USING CHAOSHUNTER TECHNICAL INDICATORS FOR LOAD FORECASTING
If you are struggling with a forecasting problem that involves time series data, ChaosHunter can produce a readable formula that will impress your boss. You simply use technical indicators from ChaosHunter to find relationships in your data to generate accurate predictions.
It is not unusual to select the technical indicators in ChaosHunter as potential inputs to trading models. However you can use some of those same technical indicators to build load forecasting models for processing operations such as a water treatment plant or a manufacturing facility if you’re working with time series data.
We had an inquiry from a power company that had several years’ worth of data which they wanted to use to predict power requirements one hour ahead of time. The prediction model had to be a readable formula that could be used in a spreadsheet. The company had collected data on hourly temperatures and meter readings, day of the week, season, and the time of day. They wanted to improve the accuracy of their forecasts.

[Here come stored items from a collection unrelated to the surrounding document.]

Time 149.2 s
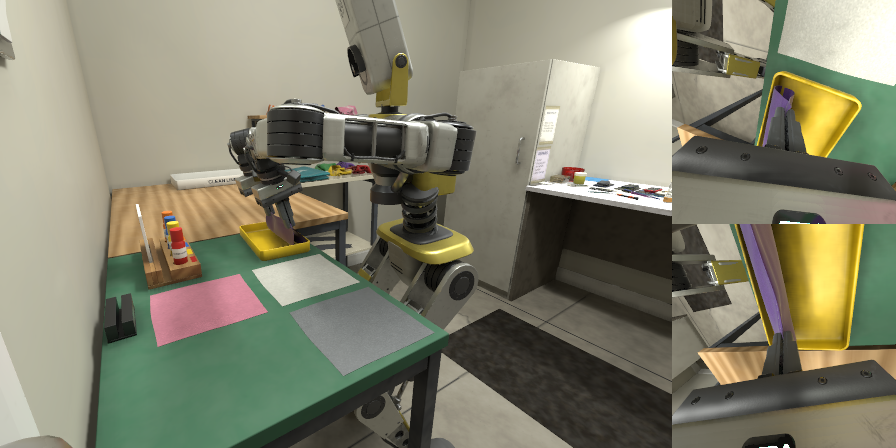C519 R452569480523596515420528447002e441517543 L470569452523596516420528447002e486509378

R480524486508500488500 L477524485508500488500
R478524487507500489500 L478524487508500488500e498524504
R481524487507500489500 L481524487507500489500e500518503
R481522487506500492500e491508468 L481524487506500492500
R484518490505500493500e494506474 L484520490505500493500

We selected ChaosHunter to build the prediction because of the requirement for a readable formula. When selecting functions for possible inclusion in the formula, we began with the arithmetic and algebraic categories When looking for potential independent variables for the model, we decided to experiment with some of the technical indicators to capture relationships in the data from one period to the next. We included the Momentum (change), %change, spread%, regression slope and lag technical indicators that were applied to the temperature and current meter reading values in the data. ChaosHunter will decide how many periods are used in the calculations.

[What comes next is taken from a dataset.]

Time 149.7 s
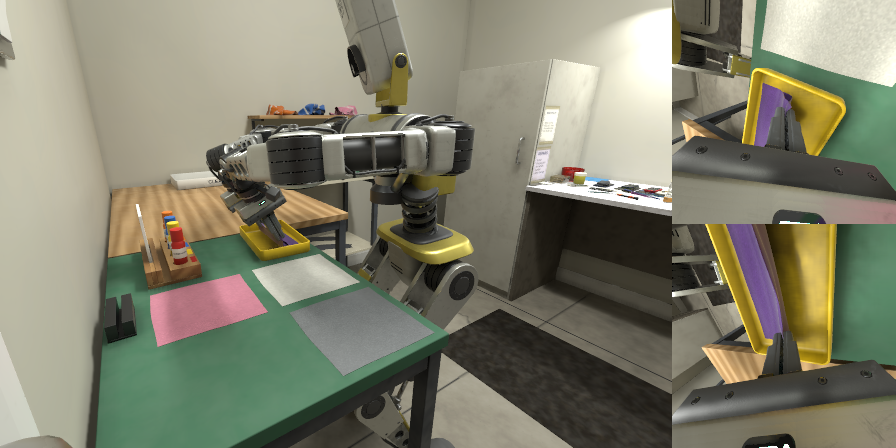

With the data file open in Excel, we added another column that was the lead 1 hour ahead of the current meter reading. We copied the current meter reading column and pasted it to the next column, shifting the data up one row. The result is that each data row now includes input values for the current period and the output we’re predicting is the meter reading for the next hour. Each row in the data file becomes a set of historical patterns between the inputs and predicted load which ChaosHunter can use to develop a formula for the relationship.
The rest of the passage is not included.